La première est la tendance « Gehry »(Bilbao...),  qui consiste  à poser en avant des sur-façades courbes, partielles et brillantes, en différents matériaux et couleurs, pour troubler le regard qui devine toujours en arrière et en partie les structures verticales et horizontales complexes d’accroche. L’autre grande tendance consiste à fixer par devant un parallélépipède une structure à creux décalée pour jouer de l’épaisseur entre le dedans et le dehors defaçon à se concentrer sur le travail intérieur. Ce sont des façons très technologiques et artistiques de créer de la valeur, où ni l’angle droit, ni l’horizontalité à l’exception des planchers, ni la verticalité ne sont plus des a priori fondamentaux. 

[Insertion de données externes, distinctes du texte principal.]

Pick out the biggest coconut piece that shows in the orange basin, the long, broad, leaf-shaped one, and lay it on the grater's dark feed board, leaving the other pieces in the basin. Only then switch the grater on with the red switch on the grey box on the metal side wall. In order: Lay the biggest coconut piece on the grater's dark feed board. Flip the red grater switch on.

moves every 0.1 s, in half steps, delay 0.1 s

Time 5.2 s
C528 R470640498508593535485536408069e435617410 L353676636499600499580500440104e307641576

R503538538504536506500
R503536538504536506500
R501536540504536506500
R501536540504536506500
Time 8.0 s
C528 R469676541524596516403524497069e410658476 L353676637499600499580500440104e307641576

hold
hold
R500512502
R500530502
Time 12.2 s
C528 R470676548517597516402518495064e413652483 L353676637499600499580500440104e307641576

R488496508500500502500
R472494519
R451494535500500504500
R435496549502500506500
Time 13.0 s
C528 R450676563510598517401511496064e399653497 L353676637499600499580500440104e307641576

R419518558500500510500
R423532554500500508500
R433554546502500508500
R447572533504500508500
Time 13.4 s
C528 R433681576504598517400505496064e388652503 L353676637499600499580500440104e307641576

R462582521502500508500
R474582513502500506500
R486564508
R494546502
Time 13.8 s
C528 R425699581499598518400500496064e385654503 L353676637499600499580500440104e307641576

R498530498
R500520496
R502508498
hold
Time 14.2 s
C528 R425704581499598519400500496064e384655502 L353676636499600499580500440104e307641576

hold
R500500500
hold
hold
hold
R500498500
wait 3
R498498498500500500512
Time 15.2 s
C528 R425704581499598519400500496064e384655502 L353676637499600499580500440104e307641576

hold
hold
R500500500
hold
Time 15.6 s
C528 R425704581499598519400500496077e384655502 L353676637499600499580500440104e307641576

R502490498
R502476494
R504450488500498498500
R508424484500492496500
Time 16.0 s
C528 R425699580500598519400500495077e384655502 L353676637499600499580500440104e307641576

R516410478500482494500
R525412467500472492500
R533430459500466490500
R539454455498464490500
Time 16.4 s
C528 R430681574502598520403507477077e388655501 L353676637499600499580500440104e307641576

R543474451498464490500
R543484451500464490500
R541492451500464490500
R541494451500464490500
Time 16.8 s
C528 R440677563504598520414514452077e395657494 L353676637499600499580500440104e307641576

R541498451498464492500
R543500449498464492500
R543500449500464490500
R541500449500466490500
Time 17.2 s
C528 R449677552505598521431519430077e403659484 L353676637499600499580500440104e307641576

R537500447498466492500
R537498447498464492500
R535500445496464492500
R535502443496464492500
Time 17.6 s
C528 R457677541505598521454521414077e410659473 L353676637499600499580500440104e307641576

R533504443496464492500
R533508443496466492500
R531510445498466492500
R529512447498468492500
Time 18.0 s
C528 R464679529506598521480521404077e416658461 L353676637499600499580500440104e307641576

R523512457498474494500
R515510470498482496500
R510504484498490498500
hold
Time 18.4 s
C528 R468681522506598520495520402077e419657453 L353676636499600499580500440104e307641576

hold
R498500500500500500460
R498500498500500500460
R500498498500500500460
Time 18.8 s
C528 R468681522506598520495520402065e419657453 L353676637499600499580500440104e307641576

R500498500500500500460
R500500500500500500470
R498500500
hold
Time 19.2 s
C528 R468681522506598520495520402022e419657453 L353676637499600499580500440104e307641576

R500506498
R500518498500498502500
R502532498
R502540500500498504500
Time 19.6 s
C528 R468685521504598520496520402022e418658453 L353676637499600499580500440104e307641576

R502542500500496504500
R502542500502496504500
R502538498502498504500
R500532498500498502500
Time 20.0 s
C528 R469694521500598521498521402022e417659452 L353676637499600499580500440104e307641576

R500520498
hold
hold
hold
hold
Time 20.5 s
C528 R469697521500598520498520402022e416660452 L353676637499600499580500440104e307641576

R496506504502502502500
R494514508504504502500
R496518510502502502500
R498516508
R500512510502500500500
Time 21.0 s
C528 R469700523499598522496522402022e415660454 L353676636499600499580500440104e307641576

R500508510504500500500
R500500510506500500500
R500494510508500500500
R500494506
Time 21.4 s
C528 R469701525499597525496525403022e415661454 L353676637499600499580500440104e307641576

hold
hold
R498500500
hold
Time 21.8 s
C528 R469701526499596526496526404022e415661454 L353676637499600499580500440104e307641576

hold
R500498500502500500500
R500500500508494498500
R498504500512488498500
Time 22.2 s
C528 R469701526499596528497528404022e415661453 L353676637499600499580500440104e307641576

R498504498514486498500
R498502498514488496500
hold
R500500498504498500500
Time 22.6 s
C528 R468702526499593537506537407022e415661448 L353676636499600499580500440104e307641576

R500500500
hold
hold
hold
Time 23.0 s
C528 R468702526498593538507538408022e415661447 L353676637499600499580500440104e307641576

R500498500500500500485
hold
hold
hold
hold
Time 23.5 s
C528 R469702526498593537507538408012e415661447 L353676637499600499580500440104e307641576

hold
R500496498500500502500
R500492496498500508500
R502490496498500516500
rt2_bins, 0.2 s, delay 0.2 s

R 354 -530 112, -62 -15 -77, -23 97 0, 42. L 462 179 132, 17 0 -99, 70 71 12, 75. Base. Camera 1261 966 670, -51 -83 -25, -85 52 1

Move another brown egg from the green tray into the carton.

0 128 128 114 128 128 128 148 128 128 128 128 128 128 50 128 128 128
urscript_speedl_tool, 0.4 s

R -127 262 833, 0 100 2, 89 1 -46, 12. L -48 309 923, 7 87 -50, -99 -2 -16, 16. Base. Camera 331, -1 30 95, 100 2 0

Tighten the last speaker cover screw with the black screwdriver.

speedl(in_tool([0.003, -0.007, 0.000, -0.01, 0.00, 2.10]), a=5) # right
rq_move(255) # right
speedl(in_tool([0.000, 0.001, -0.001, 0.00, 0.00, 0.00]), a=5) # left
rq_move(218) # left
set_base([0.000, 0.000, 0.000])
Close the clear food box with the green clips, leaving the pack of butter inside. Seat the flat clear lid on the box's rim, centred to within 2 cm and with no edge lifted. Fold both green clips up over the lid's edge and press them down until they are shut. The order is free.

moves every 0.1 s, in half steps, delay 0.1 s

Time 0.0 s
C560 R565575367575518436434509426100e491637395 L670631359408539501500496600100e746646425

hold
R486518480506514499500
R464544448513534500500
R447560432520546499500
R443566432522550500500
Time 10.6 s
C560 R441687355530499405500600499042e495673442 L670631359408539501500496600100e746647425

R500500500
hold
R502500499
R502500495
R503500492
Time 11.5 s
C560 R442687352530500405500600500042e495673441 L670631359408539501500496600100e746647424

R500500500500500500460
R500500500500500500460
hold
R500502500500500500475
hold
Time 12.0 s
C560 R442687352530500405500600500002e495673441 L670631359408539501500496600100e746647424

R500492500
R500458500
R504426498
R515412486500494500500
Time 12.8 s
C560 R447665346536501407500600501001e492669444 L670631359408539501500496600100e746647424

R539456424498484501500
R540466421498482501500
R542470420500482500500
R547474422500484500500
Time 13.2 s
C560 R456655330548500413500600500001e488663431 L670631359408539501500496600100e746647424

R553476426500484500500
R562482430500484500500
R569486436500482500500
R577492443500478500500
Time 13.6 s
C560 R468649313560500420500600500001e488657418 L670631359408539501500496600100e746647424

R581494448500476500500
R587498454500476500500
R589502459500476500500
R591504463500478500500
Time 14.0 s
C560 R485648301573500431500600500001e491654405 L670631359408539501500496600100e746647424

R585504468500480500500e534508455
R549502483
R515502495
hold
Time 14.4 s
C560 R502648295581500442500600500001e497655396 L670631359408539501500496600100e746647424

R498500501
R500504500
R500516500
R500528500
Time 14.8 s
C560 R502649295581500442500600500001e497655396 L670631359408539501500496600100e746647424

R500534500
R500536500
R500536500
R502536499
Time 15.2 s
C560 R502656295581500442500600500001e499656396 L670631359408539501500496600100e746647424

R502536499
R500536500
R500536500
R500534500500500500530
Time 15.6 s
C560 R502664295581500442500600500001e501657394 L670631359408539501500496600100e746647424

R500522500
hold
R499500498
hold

La tendance actuelle (2015) aborde de nouvelles façons de concevoir les espaces intérieurs où le concept de mur, cet espace reposant sur lequel bute le regard sans freiner la pensée, pour réaliser des grands espaces intérieurs où tout devient courbe et complexité, à un point fascinant et réellement hallucinant. Nous ne sommes qu'au début d'une conception architecturale numérisée proprement bouleversante au niveau mondial. Il suffit, pour s'en convaincre, de voir des exemples à l'exposition universelle 2015 de Milan (voir notes de bas de page, avec deux exemples).      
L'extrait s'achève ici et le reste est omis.